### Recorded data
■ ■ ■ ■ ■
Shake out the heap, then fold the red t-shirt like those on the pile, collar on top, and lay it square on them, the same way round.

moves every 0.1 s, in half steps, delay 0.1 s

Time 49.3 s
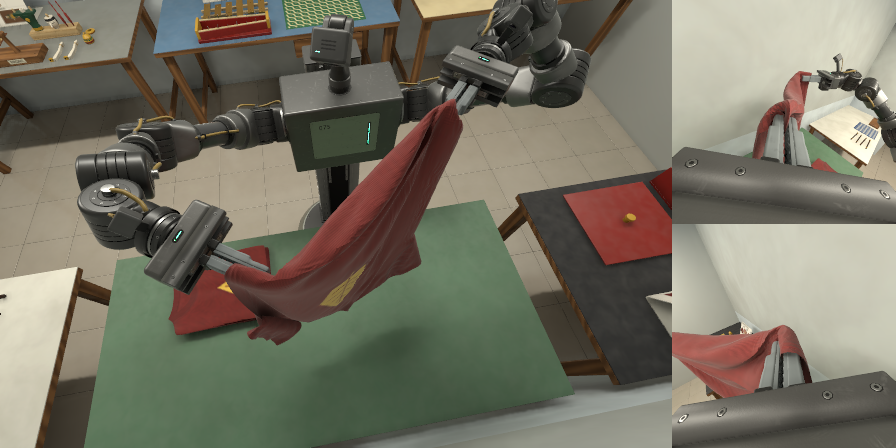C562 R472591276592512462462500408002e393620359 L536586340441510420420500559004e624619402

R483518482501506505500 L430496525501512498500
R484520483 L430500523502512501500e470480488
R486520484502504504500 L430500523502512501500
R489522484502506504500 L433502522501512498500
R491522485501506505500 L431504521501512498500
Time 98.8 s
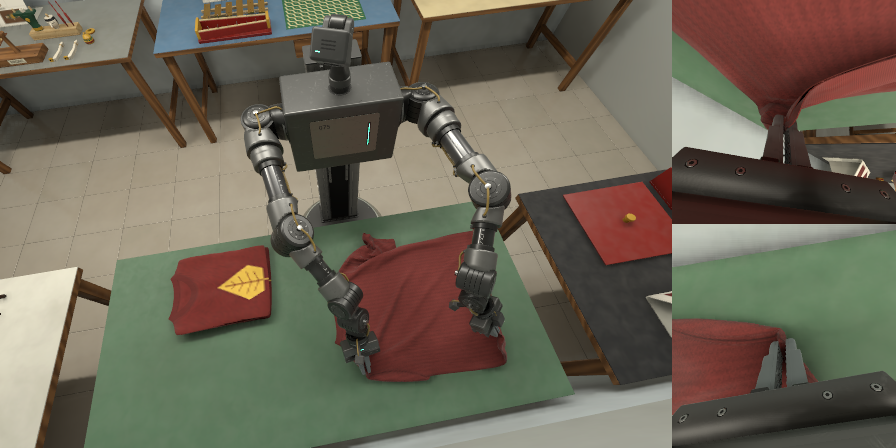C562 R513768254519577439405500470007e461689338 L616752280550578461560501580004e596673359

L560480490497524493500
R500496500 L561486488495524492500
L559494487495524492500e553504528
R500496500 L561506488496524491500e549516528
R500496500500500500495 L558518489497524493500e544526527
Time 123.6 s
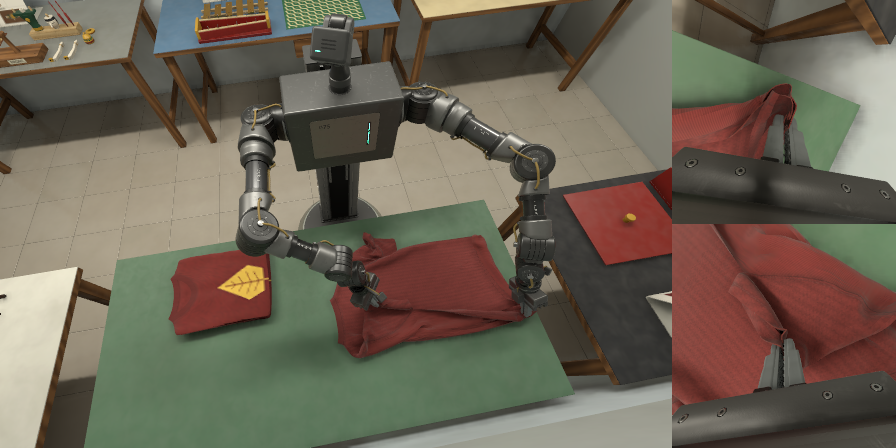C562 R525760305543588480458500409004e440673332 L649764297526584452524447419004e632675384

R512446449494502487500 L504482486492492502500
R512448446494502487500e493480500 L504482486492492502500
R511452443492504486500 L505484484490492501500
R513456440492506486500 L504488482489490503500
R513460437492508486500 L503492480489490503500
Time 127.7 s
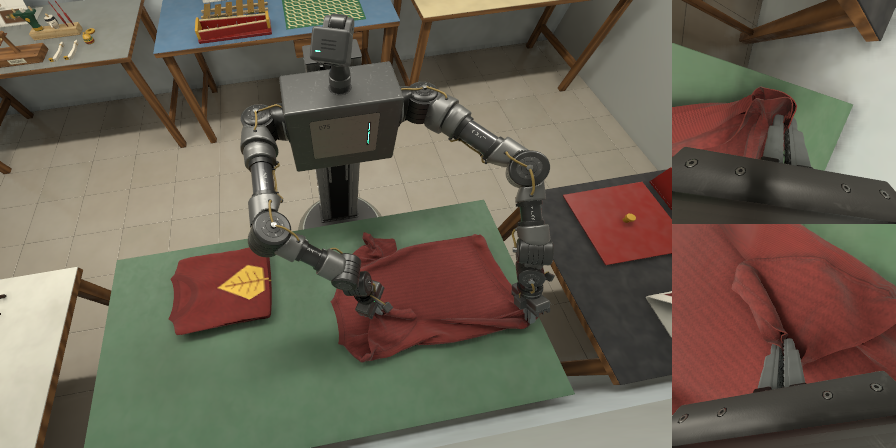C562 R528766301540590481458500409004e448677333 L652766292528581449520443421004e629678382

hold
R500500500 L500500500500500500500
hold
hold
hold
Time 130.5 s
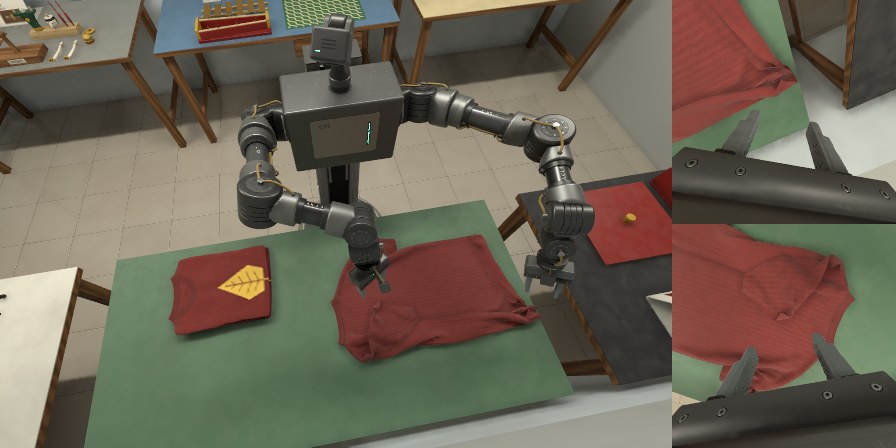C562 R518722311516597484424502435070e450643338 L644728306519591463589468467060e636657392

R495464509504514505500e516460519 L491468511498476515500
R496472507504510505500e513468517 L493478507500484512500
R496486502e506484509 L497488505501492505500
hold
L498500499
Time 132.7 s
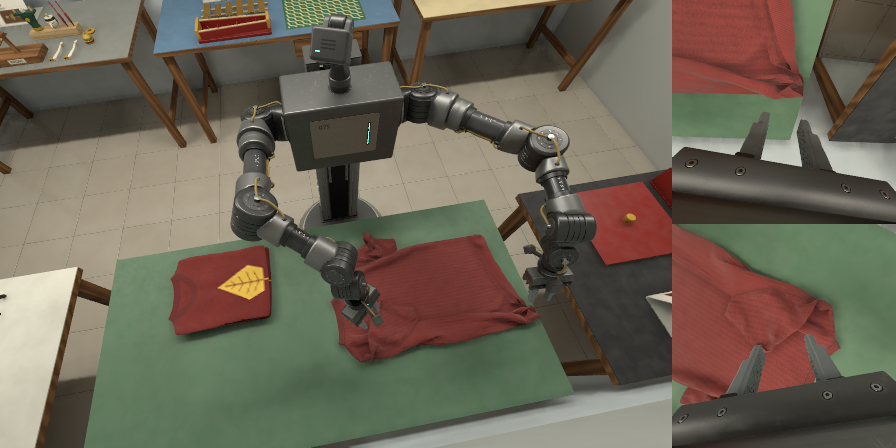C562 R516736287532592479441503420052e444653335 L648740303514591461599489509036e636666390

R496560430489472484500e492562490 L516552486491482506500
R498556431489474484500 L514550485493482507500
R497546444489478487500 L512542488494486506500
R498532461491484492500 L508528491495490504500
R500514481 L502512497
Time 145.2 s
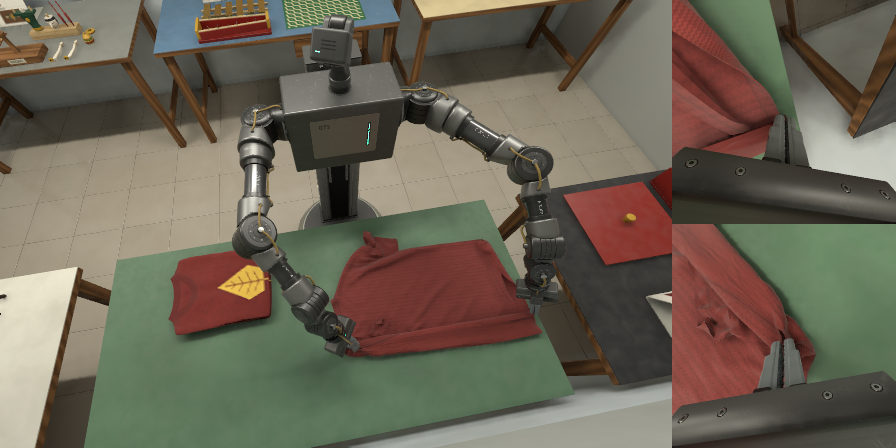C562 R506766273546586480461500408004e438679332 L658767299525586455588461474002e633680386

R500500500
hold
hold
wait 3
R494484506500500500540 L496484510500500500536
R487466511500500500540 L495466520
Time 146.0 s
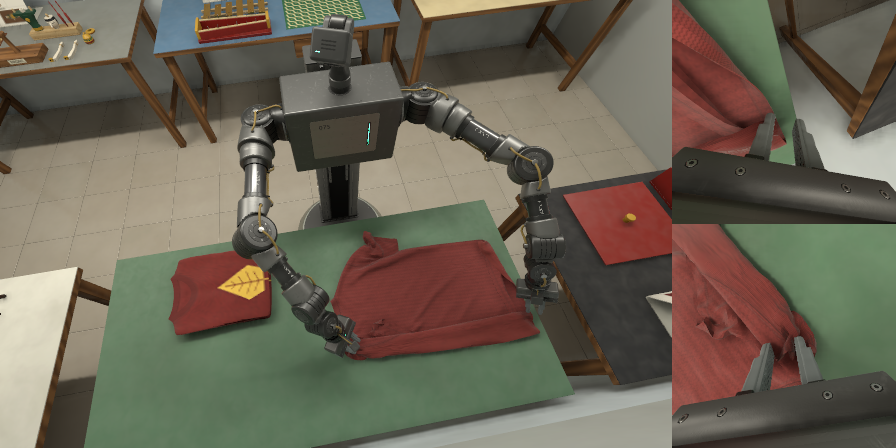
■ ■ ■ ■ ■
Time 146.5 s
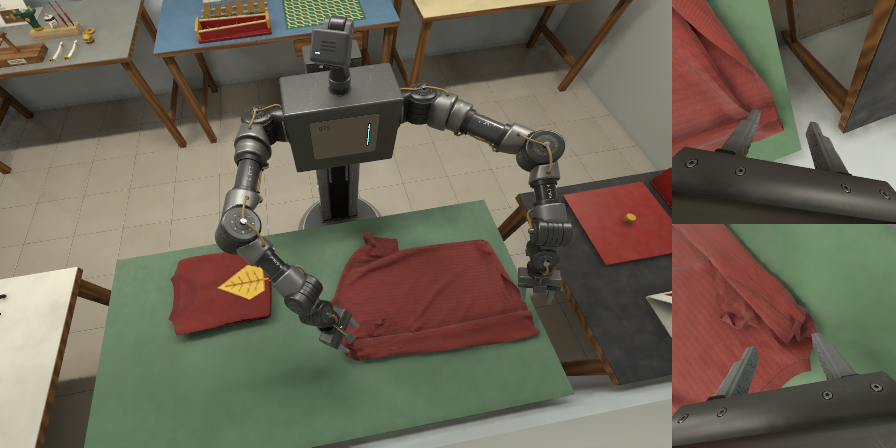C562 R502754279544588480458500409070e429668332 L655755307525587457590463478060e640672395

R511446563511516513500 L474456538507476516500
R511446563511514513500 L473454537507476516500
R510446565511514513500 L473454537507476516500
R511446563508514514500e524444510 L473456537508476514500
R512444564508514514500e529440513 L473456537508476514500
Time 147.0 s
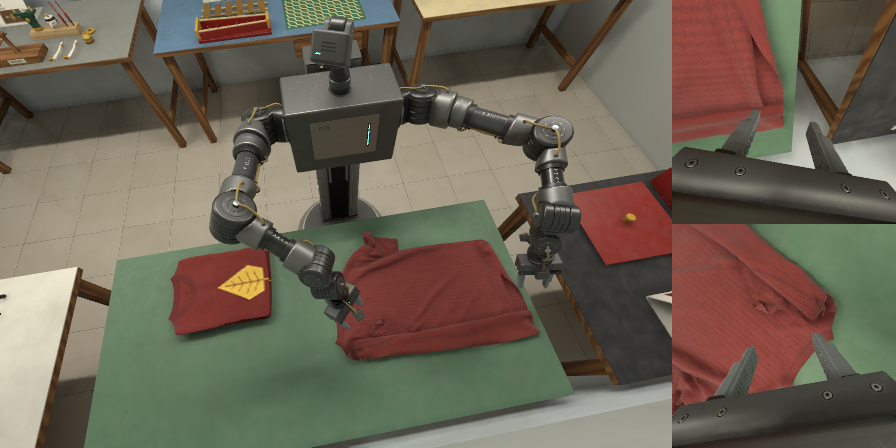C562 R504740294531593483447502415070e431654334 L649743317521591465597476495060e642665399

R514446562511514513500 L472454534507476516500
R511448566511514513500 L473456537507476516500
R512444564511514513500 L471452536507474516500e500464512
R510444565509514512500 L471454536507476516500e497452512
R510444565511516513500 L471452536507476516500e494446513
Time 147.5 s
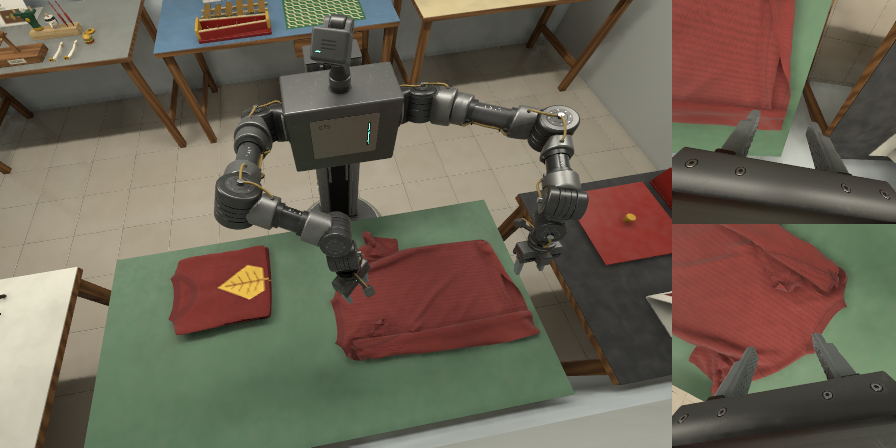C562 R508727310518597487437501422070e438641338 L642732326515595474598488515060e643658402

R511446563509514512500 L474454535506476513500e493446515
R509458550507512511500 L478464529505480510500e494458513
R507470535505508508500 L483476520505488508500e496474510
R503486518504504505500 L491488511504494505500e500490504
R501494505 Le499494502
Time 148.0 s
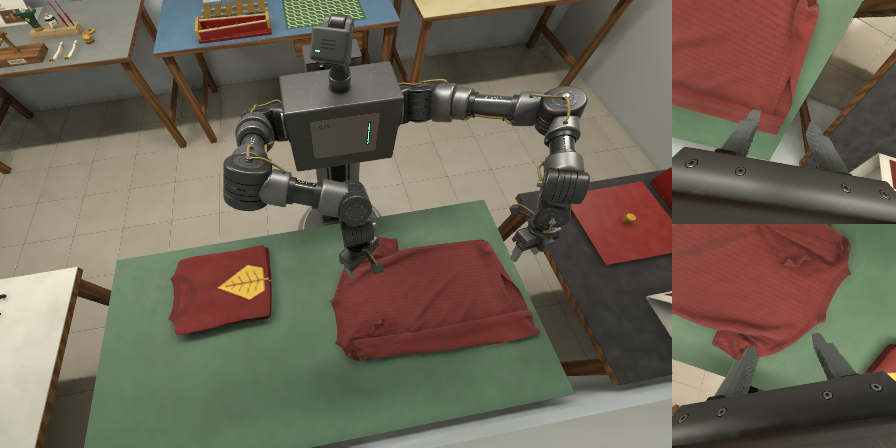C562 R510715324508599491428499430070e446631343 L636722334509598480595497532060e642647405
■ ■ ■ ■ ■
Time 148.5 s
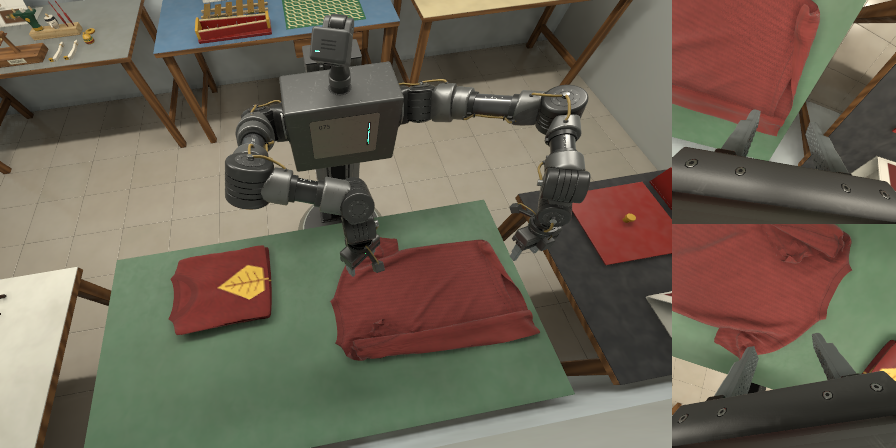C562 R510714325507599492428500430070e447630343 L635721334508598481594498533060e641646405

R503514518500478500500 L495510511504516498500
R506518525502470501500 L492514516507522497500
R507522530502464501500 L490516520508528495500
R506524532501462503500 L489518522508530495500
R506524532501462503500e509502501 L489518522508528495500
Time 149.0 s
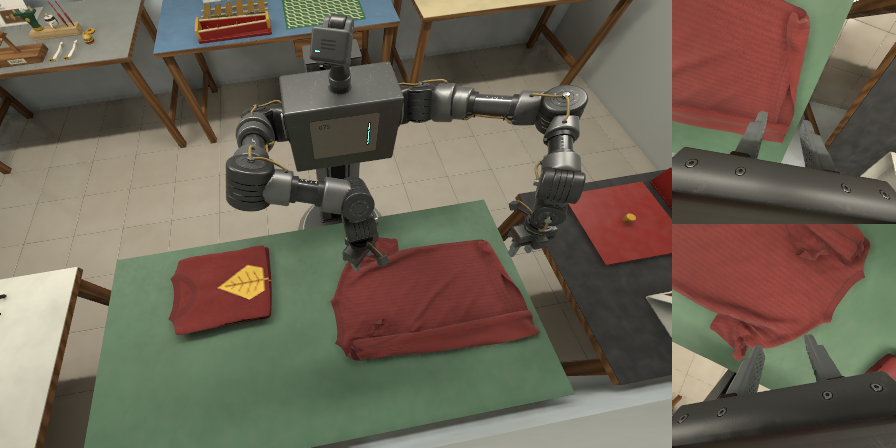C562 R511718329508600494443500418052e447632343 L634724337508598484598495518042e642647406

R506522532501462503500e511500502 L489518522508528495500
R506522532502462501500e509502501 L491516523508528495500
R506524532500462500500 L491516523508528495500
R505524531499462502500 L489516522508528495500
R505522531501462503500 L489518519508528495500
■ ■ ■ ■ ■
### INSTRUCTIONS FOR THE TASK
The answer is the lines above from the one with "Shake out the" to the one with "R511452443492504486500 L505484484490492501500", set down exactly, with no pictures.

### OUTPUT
Shake out the heap, then fold the red t-shirt like those on the pile, collar on top, and lay it square on them, the same way round.

moves every 0.1 s, in half steps, delay 0.1 s

Time 49.3 s
C562 R472591276592512462462500408002e393620359 L536586340441510420420500559004e624619402

R483518482501506505500 L430496525501512498500
R484520483 L430500523502512501500e470480488
R486520484502504504500 L430500523502512501500
R489522484502506504500 L433502522501512498500
R491522485501506505500 L431504521501512498500
Time 98.8 s
C562 R513768254519577439405500470007e461689338 L616752280550578461560501580004e596673359

L560480490497524493500
R500496500 L561486488495524492500
L559494487495524492500e553504528
R500496500 L561506488496524491500e549516528
R500496500500500500495 L558518489497524493500e544526527
Time 123.6 s
C562 R525760305543588480458500409004e440673332 L649764297526584452524447419004e632675384

R512446449494502487500 L504482486492492502500
R512448446494502487500e493480500 L504482486492492502500
R511452443492504486500 L505484484490492501500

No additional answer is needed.